72 Hours To Design Your Concept

The first challenge of the 2017 Hackaday Prize closes on this coming Monday morning. You have about 72 hours hours to submit your entry.

The challenge, called Design Your Concept, is really about a plan. Seeing a project through depends greatly on your ability to foresee where the pain points are. Will you get half way into your fabrication process and realize the PCB components won’t fit in the available space for your robot’s limbs? To be successful at this first round, show that you have a clear plan on all aspects of your design. It really is that easy. And you can start now and still get an entry together by Monday morning.

IuT ! IoT

The Hackaday Prize is about Building Something that Matters. That concept takes shape as we move into the second challenge round next week: IuT ! IoT.

This stands for “Internet of Useful Things, *not* Internet of Things”. We’ve proven that we can get connected devices into the hands of consumers that are useless, a privacy and security nightmare, and sometimes both. There are far fewer examples of really useful connected items that demonstrate a balance of privacy, security, and utility.

Sounds like fun, right? We think so, and there are several other payoffs to boot. The first is that we’re excited to see projects that address a social good. There is great power in technology, can you wield it in a way that benefits us all? Show us what you got and you may be one of 100 finalists awarded $1000. That pool of finalists — 20 from each of 5 challenge rounds — will go on to compete for the Hackaday Prize of $50,000 and four other top cash prizes of $20,000 to $5,000.

11 thoughts on “72 Hours To Design Your Concept

  1. Once again, I’m suffering from Hackaday Prize Fatigue (HaDPF) syndrome :-(
    But IMO it’s better this year compared with previous IMO. It feels like there are more posts in-between the HaD Prize flood stuff. A good sign :-)

      1. Hi Andrew, I get your point. But I though this HaD Prize thing should be about really something “new” and “significant”. And to be fair, it has been in the past. But this round seems to have a some “simple” stuff in the running. Maybe I’ll give it a try as a minimalist and post a HaD Prize project that’s just a voltage divider ;-)

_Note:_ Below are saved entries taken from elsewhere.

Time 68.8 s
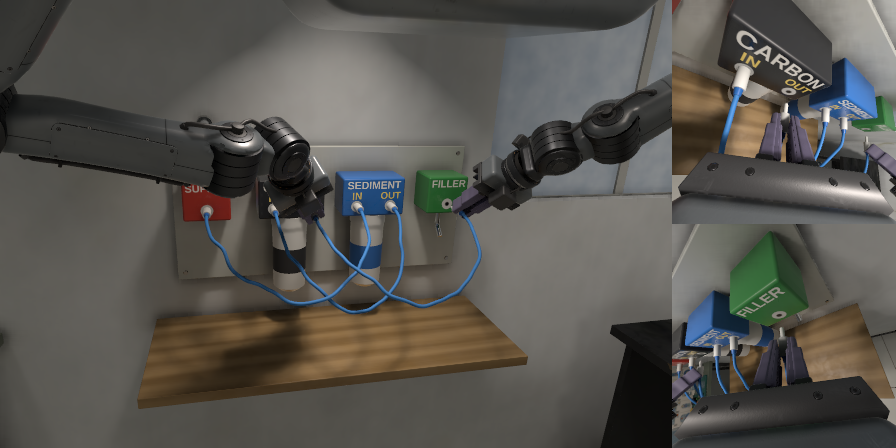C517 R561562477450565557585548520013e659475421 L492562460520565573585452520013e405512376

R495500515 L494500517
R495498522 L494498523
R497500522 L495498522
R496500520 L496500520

    1. I have the inverse problem. It should be an all-year project thing. Here it feels like they waited far too long, and it’s too rushed. Enter a concept now, and we’ll judge the final result in a few weeks! That means you’ll get one of two kinds of projects: either the nice projects that were almost complete, or trivial stuff. I’m working on something (not intended for the contest but it would be a great entry IMO), but there’s just no way something relatively complex can be done in a few weeks like that… If the overall theme stays the same next year then I should be able to enter then.

      1. On the prize page there is a list of the ‘bootstrap’ prizes and it’s $1 per like! All the projects that have been paraded in the features are of course sat at the top.